At the beginning of October, the Russian force on the island increased to 4,000, while the number of soldiers in the Turkish garrison that could fight dropped to 250. The Turkish garrison, which had no strength to resist the Russian batteries that fired 1,200 cannonballs a day, decided to surrender on October 5 after holding out for two months.

Cezayirli Gazi Hasan Pasha]] left the Dardanelles with 23 ships and boats and landed a force (1,070 soldiers) from the Yoztaş port in Lemnos at the time when the garrison decided to surrender (October 7). He also conveyed the rumor to Count Orlov that he had arrived with 12,000 soldiers.

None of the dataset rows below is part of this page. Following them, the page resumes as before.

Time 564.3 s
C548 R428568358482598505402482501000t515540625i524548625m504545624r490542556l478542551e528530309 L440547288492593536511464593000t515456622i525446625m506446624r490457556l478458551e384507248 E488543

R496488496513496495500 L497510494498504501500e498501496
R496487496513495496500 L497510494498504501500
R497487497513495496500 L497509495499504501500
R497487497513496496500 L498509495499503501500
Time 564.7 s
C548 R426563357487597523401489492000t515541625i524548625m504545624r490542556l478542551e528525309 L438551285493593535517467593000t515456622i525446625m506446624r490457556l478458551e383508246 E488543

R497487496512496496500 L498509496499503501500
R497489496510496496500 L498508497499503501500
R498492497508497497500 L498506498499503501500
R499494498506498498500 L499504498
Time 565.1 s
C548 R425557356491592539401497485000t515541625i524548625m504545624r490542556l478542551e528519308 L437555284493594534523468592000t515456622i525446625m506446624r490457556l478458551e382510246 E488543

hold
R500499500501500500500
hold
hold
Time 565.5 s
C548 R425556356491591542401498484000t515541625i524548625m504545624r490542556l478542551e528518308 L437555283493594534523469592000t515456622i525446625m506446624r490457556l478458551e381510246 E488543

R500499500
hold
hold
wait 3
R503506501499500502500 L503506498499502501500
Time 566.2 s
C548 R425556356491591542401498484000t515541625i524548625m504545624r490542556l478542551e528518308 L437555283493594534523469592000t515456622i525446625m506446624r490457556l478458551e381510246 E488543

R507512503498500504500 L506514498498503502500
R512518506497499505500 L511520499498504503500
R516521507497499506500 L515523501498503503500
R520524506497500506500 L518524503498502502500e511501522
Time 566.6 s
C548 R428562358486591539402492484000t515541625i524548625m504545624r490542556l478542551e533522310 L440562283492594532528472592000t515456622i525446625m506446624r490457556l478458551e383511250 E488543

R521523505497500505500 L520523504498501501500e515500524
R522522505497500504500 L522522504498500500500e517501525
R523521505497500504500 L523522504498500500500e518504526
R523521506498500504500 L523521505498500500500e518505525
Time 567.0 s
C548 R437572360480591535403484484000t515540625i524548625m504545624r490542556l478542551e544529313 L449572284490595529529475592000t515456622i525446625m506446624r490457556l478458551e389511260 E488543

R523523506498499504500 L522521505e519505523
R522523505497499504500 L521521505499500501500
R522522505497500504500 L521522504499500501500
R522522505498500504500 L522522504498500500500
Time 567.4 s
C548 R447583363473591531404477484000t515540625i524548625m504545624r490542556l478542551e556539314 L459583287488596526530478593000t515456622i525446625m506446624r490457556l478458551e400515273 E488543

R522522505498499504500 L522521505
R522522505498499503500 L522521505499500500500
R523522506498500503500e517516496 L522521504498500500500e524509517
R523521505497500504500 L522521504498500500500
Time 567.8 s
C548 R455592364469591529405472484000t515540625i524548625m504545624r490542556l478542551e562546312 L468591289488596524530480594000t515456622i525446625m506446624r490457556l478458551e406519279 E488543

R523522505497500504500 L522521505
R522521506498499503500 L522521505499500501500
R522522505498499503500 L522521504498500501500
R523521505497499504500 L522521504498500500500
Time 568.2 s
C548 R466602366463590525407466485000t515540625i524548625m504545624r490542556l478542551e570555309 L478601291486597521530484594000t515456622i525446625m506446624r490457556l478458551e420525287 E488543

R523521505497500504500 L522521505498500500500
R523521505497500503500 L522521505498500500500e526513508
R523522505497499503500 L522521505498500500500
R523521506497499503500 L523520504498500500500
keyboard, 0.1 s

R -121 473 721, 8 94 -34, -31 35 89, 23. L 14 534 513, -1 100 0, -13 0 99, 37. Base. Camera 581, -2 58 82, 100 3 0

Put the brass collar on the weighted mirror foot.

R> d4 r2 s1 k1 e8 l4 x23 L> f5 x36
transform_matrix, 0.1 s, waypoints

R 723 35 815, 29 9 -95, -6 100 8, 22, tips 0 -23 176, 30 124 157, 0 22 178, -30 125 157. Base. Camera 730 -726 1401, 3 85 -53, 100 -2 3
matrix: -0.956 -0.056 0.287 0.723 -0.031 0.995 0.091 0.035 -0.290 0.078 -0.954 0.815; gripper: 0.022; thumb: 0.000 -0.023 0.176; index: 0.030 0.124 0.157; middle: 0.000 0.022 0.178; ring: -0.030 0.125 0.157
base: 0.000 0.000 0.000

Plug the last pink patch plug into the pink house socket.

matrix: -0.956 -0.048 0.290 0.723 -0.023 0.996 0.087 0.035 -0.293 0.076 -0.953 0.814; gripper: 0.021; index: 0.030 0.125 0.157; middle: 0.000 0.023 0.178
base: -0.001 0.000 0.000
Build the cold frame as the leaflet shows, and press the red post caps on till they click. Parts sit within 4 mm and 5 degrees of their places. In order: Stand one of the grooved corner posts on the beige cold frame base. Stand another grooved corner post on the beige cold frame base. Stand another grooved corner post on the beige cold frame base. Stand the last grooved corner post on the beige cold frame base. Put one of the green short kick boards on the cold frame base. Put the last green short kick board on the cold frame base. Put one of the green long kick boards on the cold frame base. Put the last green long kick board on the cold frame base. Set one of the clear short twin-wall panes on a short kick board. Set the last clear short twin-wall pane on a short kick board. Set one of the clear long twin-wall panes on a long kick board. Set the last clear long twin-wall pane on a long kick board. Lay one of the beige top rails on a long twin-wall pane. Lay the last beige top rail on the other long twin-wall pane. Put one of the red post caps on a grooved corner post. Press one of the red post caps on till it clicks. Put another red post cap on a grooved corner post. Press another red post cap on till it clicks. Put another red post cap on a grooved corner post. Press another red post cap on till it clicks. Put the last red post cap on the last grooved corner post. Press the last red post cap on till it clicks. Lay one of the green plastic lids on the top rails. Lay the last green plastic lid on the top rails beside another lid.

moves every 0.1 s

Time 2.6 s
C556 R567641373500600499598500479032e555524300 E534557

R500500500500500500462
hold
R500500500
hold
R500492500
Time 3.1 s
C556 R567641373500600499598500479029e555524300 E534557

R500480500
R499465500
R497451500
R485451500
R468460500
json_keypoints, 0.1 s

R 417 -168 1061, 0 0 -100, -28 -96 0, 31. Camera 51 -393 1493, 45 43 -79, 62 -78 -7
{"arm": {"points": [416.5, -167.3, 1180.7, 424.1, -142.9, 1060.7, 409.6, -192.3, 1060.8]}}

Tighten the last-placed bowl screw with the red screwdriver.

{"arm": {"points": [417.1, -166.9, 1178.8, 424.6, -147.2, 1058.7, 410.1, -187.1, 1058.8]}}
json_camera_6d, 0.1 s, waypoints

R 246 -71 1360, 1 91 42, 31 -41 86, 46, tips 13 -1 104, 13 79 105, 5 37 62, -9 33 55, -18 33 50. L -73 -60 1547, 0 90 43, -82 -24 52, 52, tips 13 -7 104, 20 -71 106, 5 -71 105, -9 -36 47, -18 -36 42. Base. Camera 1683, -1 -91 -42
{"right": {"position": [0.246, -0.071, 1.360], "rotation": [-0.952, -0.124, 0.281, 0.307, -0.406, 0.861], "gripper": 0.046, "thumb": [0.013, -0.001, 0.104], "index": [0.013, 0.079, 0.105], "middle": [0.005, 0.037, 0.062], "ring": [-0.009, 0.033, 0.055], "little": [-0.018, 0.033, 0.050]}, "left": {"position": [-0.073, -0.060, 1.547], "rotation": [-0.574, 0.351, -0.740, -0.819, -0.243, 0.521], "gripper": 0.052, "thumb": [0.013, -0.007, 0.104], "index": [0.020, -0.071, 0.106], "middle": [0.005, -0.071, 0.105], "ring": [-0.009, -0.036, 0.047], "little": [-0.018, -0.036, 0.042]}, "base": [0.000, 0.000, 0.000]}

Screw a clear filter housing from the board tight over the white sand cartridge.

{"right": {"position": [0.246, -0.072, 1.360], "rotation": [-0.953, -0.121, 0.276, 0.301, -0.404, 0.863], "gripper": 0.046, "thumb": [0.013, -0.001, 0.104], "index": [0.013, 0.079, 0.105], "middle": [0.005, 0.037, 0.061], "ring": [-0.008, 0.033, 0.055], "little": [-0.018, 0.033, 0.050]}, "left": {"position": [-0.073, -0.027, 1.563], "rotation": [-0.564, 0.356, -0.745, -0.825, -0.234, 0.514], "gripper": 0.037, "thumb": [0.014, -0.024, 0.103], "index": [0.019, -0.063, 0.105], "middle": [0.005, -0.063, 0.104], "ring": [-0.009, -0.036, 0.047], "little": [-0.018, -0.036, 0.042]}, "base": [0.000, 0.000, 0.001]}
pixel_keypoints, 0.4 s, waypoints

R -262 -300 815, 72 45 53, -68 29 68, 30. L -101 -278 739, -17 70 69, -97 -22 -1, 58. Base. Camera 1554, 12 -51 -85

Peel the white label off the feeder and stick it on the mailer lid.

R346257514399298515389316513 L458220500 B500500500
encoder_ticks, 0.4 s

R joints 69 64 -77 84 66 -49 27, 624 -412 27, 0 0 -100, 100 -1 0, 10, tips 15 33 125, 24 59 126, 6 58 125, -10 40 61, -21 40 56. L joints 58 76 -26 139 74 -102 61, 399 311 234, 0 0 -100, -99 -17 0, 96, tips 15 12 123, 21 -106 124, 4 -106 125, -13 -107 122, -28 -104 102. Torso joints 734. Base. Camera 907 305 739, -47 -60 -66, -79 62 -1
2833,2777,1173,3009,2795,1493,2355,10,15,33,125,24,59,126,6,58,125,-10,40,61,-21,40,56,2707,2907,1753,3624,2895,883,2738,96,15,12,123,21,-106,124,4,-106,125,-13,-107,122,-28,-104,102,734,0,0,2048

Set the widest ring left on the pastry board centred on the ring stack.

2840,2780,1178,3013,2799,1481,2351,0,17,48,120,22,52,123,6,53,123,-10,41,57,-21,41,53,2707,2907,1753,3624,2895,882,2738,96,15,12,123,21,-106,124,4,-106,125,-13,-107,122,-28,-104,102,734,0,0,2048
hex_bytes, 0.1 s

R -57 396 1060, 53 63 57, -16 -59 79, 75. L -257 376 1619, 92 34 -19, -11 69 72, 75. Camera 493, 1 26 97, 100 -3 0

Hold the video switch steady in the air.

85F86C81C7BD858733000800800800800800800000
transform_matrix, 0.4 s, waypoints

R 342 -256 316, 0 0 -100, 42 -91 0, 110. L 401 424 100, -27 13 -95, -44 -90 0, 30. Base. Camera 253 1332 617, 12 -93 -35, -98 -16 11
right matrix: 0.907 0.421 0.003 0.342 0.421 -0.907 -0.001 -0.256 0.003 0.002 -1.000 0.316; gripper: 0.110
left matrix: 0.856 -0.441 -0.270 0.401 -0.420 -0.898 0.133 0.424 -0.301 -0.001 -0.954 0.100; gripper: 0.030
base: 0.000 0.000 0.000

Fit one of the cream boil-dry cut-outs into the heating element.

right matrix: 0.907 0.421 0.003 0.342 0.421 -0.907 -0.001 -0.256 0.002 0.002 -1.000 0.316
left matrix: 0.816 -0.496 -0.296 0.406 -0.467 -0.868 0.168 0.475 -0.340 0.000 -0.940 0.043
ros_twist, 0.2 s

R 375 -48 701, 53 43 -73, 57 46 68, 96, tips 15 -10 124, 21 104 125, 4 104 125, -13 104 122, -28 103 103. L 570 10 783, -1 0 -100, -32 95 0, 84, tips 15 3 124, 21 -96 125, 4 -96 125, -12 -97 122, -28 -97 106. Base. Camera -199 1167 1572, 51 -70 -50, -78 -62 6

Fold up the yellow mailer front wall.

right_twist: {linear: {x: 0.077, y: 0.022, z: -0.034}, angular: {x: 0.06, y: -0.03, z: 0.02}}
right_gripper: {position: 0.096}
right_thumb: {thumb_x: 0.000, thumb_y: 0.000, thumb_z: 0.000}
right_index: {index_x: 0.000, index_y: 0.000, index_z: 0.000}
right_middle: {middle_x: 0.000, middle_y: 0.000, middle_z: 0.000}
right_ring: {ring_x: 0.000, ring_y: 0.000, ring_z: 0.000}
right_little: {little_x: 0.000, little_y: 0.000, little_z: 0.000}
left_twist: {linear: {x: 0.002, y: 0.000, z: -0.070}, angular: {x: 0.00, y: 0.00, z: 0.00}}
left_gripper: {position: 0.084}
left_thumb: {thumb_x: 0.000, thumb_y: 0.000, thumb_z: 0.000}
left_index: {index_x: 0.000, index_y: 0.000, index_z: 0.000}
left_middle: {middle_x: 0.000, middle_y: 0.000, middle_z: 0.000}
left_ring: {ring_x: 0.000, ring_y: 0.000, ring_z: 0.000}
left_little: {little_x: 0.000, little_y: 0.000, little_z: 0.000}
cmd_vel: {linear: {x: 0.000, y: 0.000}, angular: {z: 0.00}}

Count Orlov then lifted the siege on October 22 and began to withdraw the soldiers to the ships, but before the evacuation was complete, he was attacked by a Turkish force that had landed on the island. As a result of the five and a half hour fight, many Russian soldiers were put to the sword, and the boats in which the Russian soldiers were trying to board were sunk, and many Russian soldiers drowned. The large ships of the Russian navy left Moudros and went to Mount Athos. The Russian force left behind a lot of ammunition and supplies, and released the hostages.

== Aftermath ==
After the Russian Navy withdrew to the island of Paros, the Ottomans quickly repaired the fortress of Myrina, which had been devastated after a siege that lasted about three months, and reinforced it with 455 Janissaries.

Following his success in defeating the Russian siege of Lemnos, Cezayirli Gazi Hasan Pasha was appointed Kapudan Pasha with the title of ghazi and the rank of vizier in November 1770. He was also given the Seraskership of the Straits.

Despite the defeat of the Russian siege, the Russian navy, which did not lose any ships, continued his attacks in the Aegean Sea. However, the Russians refrained from undertaking further large-scale landing operations. For, despite the victory at Çeşme, it had become clear once again that a navy needed a significant land force to seize territory.